Klimabewegung sorgt für Polarisierung
Aktivisten und Aktivistinnen der Klimabewegung sehen sich mit einer zunehmenden gesellschaftlichen Polarisierung konfrontiert. Trifft das auch Lena Schilling? Ja. "Die Anzahl gegen mich, und gegen uns, als Klima-Aktivist:innen, ist wahnsinnig gestiegen. Es gibt Gewaltdrohungen, Morddrohungen, es ist alles dabei", erzählt sie. "Ich frage mich schon, was findet da statt? FPÖ und ÖVP haben durch ihre Politik und ihre Polemik gegen Klima-Aktivist:innen eine Atmosphäre geschaffen, in der Menschen ermuntert werden, gewaltsam zu werden."
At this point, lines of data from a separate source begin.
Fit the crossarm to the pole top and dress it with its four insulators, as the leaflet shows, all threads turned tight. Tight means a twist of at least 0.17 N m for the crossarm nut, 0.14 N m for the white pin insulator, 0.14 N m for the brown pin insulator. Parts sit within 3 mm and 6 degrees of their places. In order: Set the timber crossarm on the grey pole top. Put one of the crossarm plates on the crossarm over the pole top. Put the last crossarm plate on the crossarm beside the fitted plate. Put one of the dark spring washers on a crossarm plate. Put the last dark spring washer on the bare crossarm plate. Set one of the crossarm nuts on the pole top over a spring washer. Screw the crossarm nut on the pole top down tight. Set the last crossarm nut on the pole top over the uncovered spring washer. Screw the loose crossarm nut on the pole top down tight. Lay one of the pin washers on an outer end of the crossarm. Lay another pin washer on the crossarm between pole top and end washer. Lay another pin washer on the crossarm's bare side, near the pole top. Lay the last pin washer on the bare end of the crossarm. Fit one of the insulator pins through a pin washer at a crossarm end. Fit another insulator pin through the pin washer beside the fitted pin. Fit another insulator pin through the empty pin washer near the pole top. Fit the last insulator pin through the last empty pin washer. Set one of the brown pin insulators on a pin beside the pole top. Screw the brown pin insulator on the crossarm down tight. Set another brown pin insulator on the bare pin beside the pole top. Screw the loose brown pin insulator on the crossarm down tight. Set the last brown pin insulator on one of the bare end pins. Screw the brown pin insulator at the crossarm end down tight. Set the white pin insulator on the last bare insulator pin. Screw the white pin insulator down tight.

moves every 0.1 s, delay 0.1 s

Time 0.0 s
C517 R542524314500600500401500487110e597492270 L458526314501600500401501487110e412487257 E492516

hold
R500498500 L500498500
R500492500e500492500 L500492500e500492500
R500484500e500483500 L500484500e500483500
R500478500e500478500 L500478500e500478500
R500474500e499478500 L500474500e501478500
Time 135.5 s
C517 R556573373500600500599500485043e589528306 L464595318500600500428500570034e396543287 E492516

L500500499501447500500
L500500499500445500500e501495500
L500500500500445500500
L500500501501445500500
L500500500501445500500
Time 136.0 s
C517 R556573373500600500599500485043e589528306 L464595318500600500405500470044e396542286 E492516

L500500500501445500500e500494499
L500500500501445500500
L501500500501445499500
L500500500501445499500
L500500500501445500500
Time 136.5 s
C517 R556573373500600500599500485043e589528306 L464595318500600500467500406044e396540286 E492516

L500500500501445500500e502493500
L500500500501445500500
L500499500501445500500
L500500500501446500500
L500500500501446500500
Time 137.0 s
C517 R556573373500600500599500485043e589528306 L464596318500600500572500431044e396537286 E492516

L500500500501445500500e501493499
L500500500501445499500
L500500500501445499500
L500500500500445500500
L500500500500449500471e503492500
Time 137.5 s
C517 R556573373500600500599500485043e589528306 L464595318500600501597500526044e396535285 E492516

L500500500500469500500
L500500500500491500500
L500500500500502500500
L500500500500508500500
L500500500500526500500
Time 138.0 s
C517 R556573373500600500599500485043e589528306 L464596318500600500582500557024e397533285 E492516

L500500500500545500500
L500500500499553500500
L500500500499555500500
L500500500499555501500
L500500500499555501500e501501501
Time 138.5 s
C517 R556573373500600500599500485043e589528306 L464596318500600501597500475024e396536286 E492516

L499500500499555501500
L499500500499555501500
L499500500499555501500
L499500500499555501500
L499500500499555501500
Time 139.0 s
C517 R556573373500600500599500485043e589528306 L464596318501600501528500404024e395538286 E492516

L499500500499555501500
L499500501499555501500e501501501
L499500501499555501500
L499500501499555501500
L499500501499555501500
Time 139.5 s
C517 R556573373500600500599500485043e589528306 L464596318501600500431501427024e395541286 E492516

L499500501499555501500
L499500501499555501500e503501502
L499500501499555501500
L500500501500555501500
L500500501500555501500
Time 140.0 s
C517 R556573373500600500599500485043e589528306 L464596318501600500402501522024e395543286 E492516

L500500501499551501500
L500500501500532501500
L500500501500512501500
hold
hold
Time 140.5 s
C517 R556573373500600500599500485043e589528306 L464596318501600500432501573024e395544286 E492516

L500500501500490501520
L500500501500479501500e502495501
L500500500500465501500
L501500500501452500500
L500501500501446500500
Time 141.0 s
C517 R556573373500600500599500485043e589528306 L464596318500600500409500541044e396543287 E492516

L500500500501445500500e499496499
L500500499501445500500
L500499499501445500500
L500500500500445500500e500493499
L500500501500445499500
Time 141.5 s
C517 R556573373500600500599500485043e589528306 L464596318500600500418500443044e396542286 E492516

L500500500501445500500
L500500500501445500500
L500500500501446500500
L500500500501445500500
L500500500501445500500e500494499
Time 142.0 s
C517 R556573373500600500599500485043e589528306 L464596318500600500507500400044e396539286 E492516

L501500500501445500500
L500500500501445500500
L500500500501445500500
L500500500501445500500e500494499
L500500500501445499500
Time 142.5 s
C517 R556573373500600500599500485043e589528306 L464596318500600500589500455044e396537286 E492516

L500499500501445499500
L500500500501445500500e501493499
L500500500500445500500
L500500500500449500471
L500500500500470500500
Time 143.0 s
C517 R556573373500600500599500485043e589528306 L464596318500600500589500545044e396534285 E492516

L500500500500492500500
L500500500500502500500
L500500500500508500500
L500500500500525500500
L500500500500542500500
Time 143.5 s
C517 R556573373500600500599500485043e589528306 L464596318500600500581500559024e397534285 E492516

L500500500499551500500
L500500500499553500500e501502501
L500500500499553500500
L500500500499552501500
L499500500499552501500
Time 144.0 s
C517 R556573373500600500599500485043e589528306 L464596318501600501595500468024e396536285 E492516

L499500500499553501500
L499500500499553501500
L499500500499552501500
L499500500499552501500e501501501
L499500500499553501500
Lena Schillings politische Klima-Forderungen in ihren eigenen Worten:
Eine Mobilitätswende, runter mit Autos, bessere Raumplanung.
Energiewende, raus aus fossilen Brennstoffen: ein Energiesystem, das nicht auf Diktaturen beruht.
Die Klimafrage ist eine Frage gesellschaftlicher Macht. Wir brauchen eine umfassende Demokratisierung der Gesellschaft.